In a new interview with The Guardian, a reader wrote in and said that they thought they’d spotted Ridley as a teenager in a training film about CPR [cardiopulmonary resuscitation].
Ridley confirmed that she was indeed the teenager in the video – and then went on to detail how she had her own emergency in the same year the video was filmed when she appeared in an episode of Casualty.
She explained: “It’s an interactive video where someone has collapsed, I give them CPR, then there are talking points. I remember it was absolutely freezing in Covent Garden flower market and we were knee-deep in water because it had been raining. But if being part of a CPR training video has genuinely helped to save someone’s life, that’s pretty amazing.”

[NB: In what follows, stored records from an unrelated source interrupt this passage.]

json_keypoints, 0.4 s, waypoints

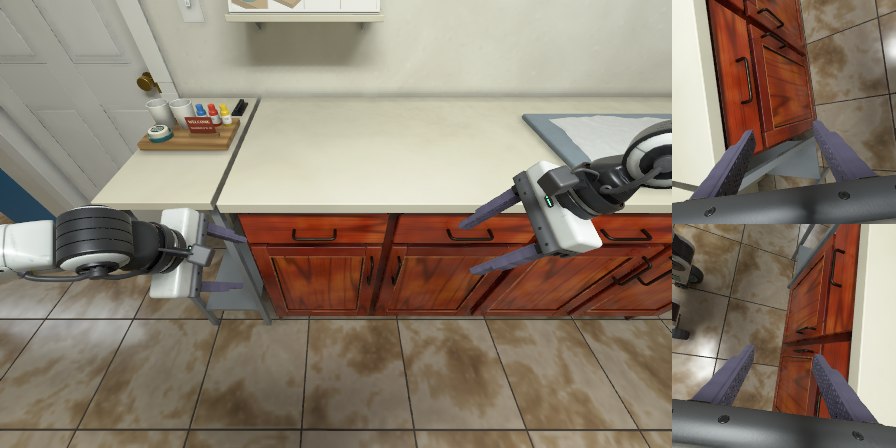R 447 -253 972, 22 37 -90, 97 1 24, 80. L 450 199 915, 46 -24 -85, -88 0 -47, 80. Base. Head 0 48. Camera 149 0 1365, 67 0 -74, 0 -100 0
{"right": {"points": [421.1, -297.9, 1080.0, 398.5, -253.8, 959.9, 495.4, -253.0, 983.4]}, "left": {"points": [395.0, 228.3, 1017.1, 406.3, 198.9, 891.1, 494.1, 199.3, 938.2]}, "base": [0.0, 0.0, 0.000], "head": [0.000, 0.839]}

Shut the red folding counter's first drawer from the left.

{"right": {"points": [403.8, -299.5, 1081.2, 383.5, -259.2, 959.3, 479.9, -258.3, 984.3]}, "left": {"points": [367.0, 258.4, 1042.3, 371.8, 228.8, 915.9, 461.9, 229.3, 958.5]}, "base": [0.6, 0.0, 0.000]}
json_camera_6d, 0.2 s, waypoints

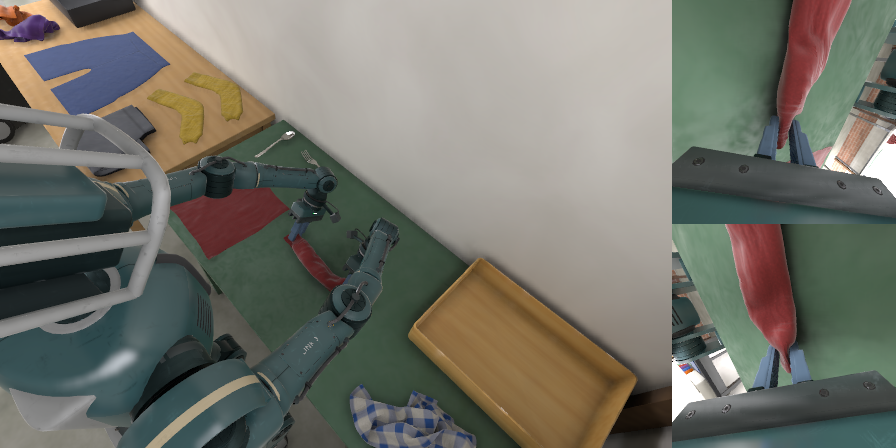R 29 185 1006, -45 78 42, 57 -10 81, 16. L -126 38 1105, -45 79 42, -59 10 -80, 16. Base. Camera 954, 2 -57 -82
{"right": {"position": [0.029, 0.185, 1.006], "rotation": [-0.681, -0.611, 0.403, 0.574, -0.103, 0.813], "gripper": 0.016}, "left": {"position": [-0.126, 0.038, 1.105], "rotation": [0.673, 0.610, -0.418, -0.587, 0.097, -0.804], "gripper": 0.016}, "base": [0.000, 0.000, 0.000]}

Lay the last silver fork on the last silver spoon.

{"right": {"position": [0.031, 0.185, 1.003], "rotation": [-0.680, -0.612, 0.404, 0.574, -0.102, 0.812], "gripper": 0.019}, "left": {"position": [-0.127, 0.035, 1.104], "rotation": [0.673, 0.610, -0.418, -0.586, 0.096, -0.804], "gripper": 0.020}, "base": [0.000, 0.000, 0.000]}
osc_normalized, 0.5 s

She continued: “The same year, I almost choked on a throat sweet in an episode of Casualty after a ghost train had a terrible crash at the funfair. Apparently, it was the scariest ghost train in the UK, so they just filmed us going round and round, which was terrifying. And that was before I nearly choked to death.”

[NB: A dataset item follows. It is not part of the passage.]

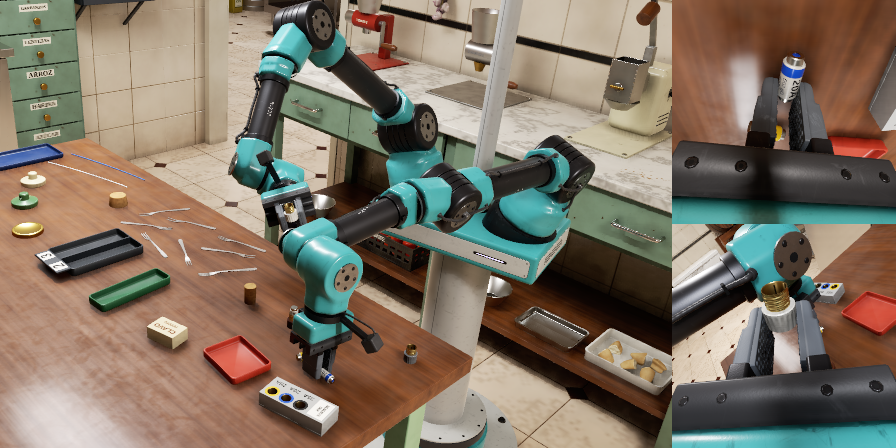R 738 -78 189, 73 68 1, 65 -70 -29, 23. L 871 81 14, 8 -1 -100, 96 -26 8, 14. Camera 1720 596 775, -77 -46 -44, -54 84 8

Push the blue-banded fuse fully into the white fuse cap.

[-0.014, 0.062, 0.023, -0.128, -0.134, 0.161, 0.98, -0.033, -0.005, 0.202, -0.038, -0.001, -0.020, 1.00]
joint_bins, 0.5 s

Earlier this month, Ridley opened up about distress she felt following an 2019 interview in which she was asked about her “privilege” growing up compared to her Star Wars co-star John Boyega.
Ridley starred as Rey alongside Boyega in three Star Wars outings, films The Force Awakens (2015), The Last Jedi (2017), and The Rise of Skywalker (2019).
The comments, which were made in a Guardian interview, came after Ridley was asked by the interviewer about her “privileged” upbringing. The interviewer quizzed Ridley on “if she thinks it has been easier to be confident and navigate her celebrity because of the privilege in her life” including “boarding school and her upbringing.” Ridley attended Tring Park Performing Arts School in Hertfordshire on a scholarship.
The interviewer went on to write that Ridley felt there was “little difference between her experience and that of her co-star John Boyega, who grew up in south London to British Nigerian immigrant parents.”
Ridley said in the Guardian interview: “John grew up on a council estate in Peckham and I think me and him are similar enough that… no… Also, I went to a boarding school for performing arts, which was different.”
In an interview with The Telegraph earlier in November, Ridley opened up about the comments, claiming that her words were taken out of context.
She told the outlet: “I literally couldn’t sleep after that came out…because I felt like, honestly, it was a purposeful de-contextualising. I was reading it thinking, ‘that’s not what I meant, that’s not what I meant.’
“It was incredibly upsetting, and it’s interesting when you’ve spoken about something 100 times, and then just the lens changes slightly of how that’s viewed. I had always spoken about John and I’d always spoken about the two of us together, so that was really weird.”
Ridley is set to return to the Star Wars universe after it was announced in 2023 that she would be starring once more as Rey in a new film in the franchise.